What happens when you combine inner-work with outer-work? You get Oneness.

But how do you live in a world that looks like it has borders and boundaries, with people who talk in terms of being separate, and still maintain your own cosmology of Oneness? In other words, how do you live in but not of the world?

Instead of seeing the world in terms of dichotomies such as east and west, local and global, self and other, you begin to operate as if we are already interconnected.

I’m not sure where the idea of perception became the arbiter of experience, but what’s important in your exploration of the Oneness experience, is the way you explain what’s really going on. And while it’s easy to philosophise about how we’re all one, it’s quite another to make sense of our everyday as a function of One Field physics.

For example, if I go to a magic show, I expect to witness things that seem impossible. I expect to be amazed by a trick of the light or a sleight of hand. And my expectation is couched in my explanation of what’s really going on.

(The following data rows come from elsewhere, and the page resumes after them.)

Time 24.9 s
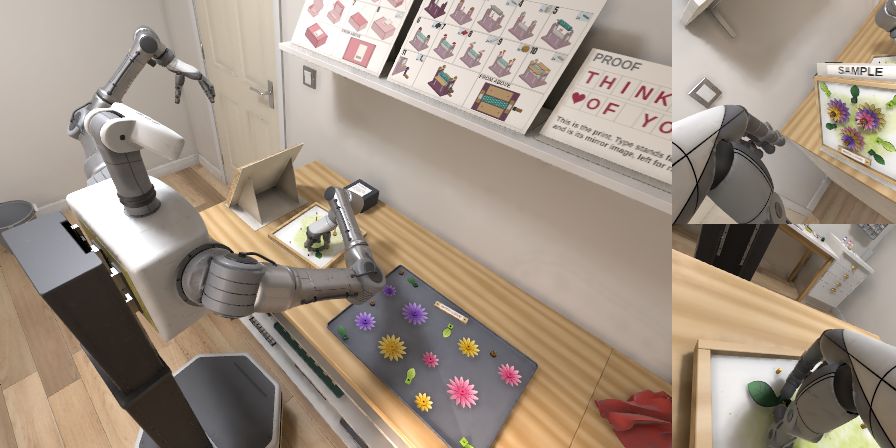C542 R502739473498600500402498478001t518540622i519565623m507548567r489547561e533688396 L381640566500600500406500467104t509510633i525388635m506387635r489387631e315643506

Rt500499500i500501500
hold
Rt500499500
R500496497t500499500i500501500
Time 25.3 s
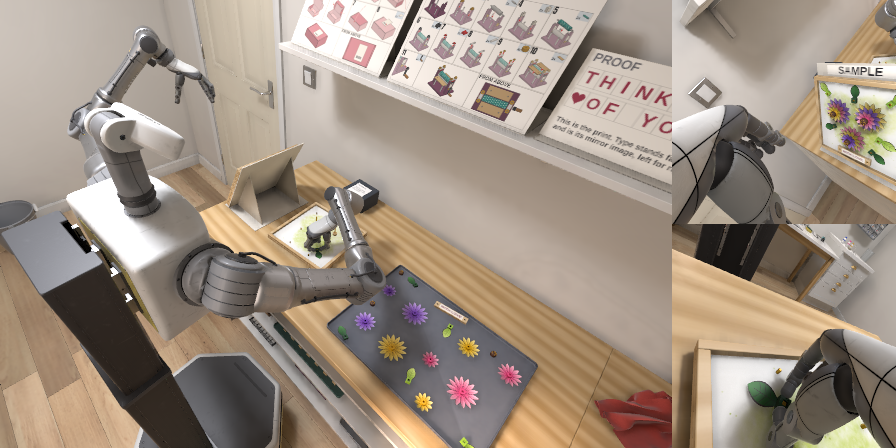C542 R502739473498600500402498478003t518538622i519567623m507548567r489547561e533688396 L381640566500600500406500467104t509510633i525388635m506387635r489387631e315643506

Now, if I’m standing on the street, and I witness a car accident, my explanation of what’s going on is couched in my cosmology; which means my story about a) how the accident came about, b) what it means (for me, for the people in the accident and everyone else involved in my explanation), and c) who I am because of the accident – is a reflection of whether I believe I live in duality or non-duality.

In duality, there is someone to blame, someone who could have made better choices, and some way to learn from what’s going on. In essence, there is a reality separate from God (or whatever you call perfection) and we are at various stages of alignment with our ideal possible self/world.

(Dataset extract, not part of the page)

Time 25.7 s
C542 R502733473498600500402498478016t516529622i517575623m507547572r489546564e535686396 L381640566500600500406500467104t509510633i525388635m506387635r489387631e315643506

In non-duality, there is All That Is.

We can attempt to comprehend how our perception is a function of All That Is through physics and philosophy, but each time we explain the structure of reality as a function of All That Is, we make visible our pre-conceptions. And until we find a way to explicate and define ourselves without reference to other terms which contain their own pre-conceptions, our attempts to communicate meaning are nought but points on a map with no birds eye view to tie together some universal big picture of All That Is.

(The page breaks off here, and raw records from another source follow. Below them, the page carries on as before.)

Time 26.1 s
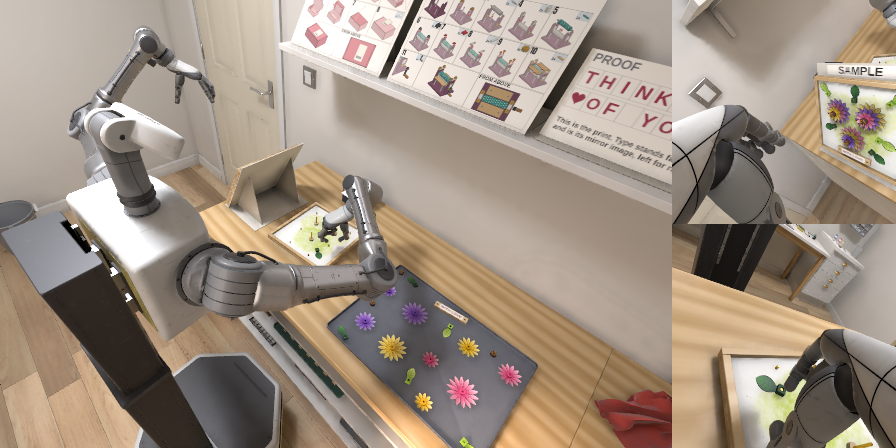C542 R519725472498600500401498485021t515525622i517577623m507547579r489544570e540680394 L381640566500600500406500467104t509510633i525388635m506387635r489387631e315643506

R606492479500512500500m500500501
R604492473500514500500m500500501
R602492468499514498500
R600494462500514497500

And if this is true, at least for now, then there are three questions about Oneness that come to mind, so to speak. 1) How can we understand our perception as on purpose? 2) How can we negotiate other people’s perceptions as on purpose? 3) What other than ‘perception’ needs to be understood as non-dualists?

The first is a question of explaining ‘what’s going on’ in Oneness terms. Since blame, shame and control are in duality, our focus as non-dualists is on explaining the how what, where, when, why, and who as a function of All That Is.

The second question is moot once we answer the first, but for those who find themselves in duality, still curiously convinced Oneness has its value, the second question is a means to an end. It allows one to translate their first impression into a story coherent with All That Is as the explanation for everything we have labelled, judged and desired.

The third is a question of surrender. It asks what a non-dualist chooses on a daily basis – to show compassion for the angry drunk on the bus because even this is Spirit manifest OR to experience our own so-called reaction to the angry drunk on the bus because even this is Spirit manifest.

Each of the three questions are an individual interpretation. There can be no One Way, even for the Oneness Experience. All we can do is find the way that speaks to us in terms of Oneness, and honour the experience we are having as All That Is.

The question is, how do you define ‘experience’?